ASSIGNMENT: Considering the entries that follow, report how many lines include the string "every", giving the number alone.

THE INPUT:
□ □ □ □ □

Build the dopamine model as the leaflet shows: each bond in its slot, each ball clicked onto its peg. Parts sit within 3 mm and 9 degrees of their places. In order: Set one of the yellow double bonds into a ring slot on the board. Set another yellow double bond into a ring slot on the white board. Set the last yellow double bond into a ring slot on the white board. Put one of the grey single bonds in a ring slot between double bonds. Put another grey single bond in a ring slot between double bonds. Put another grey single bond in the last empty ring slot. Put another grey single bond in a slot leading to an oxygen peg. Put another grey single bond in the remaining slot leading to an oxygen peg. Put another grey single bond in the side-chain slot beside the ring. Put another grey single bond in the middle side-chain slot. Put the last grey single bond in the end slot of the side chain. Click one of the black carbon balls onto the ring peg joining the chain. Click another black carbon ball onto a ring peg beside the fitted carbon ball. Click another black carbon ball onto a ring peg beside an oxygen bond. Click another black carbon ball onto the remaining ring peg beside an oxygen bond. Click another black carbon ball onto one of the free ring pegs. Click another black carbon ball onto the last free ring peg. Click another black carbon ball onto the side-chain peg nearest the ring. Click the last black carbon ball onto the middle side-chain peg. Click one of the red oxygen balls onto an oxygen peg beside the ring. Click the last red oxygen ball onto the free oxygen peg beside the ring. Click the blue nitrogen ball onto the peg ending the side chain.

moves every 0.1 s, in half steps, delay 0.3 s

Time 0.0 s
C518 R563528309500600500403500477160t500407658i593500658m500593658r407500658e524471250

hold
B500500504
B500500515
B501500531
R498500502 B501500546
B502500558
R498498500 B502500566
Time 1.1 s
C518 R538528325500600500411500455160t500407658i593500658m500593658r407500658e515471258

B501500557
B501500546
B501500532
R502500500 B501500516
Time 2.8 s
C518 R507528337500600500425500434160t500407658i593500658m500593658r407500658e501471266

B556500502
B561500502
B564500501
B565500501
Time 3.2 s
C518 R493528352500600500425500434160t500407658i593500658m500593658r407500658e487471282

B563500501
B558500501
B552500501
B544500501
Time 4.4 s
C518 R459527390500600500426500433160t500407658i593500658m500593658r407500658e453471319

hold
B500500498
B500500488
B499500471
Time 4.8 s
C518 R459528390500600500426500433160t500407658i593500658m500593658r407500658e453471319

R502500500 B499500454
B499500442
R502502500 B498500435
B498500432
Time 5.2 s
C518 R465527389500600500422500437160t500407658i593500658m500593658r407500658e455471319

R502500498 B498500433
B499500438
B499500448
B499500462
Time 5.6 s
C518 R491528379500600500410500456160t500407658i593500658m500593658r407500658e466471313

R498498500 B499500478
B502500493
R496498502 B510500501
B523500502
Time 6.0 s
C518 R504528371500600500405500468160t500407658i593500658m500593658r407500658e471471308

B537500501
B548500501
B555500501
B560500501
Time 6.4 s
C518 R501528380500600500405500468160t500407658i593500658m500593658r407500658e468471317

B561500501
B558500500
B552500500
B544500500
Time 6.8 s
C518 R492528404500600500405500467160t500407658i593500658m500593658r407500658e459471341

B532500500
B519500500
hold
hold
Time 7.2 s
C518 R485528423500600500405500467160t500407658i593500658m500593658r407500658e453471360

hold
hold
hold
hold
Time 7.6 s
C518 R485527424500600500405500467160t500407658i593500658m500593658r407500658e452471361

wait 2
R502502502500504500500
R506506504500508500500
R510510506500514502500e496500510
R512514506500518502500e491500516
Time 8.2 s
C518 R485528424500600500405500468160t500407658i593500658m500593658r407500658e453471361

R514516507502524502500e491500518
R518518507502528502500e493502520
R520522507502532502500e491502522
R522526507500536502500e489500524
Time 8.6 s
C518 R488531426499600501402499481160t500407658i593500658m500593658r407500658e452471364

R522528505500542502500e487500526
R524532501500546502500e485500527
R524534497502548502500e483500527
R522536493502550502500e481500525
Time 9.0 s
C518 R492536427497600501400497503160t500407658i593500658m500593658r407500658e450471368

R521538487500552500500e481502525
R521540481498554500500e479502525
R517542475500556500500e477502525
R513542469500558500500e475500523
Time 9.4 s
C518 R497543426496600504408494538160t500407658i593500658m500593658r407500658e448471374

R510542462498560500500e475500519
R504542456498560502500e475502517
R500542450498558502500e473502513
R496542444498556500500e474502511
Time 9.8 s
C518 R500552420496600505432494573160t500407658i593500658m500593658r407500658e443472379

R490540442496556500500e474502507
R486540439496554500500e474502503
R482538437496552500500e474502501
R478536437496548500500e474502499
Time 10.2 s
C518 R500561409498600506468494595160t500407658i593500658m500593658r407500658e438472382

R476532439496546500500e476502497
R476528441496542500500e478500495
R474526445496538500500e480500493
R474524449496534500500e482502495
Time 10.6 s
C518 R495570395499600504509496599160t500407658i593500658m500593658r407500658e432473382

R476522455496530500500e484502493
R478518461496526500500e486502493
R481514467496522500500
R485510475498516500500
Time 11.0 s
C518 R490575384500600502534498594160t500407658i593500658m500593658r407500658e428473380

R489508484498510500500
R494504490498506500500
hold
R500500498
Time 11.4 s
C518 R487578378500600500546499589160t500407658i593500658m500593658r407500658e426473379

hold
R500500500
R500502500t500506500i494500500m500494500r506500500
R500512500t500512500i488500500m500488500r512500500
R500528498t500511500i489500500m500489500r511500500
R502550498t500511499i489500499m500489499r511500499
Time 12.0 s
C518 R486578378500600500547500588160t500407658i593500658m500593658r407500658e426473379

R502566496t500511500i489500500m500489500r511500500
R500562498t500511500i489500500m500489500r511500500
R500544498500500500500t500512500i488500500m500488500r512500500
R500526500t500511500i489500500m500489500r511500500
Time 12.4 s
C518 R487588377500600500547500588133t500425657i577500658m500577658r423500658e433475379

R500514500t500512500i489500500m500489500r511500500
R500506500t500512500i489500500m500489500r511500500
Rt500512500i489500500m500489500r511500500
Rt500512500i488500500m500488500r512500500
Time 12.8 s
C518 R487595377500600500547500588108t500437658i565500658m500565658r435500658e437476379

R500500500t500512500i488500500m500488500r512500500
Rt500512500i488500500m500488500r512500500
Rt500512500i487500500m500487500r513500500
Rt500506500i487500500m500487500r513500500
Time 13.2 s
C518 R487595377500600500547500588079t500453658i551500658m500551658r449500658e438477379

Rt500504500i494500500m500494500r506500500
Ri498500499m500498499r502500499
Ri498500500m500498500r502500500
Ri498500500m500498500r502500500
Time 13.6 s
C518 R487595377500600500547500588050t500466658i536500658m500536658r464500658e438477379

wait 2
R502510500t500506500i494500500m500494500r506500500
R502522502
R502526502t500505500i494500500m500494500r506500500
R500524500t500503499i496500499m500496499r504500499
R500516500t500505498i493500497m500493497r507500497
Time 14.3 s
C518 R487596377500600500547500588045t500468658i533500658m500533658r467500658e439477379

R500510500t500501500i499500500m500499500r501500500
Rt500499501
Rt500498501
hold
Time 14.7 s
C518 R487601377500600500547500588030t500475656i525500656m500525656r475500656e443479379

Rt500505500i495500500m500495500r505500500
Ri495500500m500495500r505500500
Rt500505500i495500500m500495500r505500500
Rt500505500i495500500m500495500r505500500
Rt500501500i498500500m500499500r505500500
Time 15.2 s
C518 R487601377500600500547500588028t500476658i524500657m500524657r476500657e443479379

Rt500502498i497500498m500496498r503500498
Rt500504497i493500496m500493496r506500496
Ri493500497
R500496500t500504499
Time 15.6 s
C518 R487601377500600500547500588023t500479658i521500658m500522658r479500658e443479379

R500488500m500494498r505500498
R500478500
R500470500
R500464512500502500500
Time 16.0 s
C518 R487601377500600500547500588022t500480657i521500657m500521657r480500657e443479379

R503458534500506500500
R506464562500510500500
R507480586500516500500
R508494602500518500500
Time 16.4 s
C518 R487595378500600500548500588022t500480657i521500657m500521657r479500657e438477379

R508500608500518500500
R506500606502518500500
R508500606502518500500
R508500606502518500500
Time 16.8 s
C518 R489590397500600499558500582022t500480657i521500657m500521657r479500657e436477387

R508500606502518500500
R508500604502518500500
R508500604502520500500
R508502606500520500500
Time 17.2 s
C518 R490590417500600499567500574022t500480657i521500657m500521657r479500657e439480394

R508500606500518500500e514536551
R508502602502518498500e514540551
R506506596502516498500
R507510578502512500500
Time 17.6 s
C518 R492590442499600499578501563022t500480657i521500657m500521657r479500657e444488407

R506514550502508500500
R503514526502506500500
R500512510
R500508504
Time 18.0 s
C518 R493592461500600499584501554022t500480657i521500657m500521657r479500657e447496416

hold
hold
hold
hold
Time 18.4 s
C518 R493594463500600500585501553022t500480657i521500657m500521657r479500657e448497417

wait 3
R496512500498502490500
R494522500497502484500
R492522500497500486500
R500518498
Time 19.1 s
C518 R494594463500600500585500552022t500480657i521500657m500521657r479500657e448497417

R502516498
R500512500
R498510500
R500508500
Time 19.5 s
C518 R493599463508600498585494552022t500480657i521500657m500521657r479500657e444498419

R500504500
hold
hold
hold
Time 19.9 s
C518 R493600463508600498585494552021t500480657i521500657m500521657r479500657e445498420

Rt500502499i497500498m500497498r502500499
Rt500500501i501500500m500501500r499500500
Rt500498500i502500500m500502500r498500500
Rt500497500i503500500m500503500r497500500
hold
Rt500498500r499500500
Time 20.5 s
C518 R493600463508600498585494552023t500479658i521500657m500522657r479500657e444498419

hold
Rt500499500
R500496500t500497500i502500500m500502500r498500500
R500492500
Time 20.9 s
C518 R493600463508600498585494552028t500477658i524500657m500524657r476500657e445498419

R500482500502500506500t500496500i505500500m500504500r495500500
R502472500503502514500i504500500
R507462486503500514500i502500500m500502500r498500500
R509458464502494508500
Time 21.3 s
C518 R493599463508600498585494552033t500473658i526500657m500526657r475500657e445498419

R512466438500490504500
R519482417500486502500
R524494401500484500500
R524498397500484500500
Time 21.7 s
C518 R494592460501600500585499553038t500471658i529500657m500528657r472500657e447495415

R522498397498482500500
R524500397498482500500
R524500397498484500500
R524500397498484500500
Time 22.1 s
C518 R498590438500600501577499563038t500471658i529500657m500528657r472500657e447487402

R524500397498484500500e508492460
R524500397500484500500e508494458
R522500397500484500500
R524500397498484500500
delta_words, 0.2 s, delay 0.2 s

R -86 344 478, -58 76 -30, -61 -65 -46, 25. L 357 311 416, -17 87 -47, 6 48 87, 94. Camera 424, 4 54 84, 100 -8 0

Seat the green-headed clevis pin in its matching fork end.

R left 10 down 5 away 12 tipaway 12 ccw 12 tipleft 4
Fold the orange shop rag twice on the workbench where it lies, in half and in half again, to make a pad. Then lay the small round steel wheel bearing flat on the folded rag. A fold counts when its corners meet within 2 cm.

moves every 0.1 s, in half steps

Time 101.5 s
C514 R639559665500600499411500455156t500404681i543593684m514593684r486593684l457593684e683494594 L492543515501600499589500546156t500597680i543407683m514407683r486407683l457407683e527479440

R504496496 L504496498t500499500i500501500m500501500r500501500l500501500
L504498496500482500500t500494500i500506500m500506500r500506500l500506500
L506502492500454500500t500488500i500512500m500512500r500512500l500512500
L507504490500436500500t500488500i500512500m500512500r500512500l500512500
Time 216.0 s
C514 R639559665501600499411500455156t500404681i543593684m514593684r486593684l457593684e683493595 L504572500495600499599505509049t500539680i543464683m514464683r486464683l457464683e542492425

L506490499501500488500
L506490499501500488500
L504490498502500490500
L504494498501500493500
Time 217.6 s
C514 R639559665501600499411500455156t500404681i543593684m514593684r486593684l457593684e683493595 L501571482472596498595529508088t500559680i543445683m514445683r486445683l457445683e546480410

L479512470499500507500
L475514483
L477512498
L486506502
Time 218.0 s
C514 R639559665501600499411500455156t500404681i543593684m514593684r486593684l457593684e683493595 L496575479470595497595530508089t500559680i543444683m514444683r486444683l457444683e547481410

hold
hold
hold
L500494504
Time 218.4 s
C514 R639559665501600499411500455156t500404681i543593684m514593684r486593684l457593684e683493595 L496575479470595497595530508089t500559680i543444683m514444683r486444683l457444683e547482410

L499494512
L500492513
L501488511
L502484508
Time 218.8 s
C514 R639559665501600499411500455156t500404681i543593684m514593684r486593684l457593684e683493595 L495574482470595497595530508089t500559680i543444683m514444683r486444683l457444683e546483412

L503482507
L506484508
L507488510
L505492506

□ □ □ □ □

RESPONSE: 2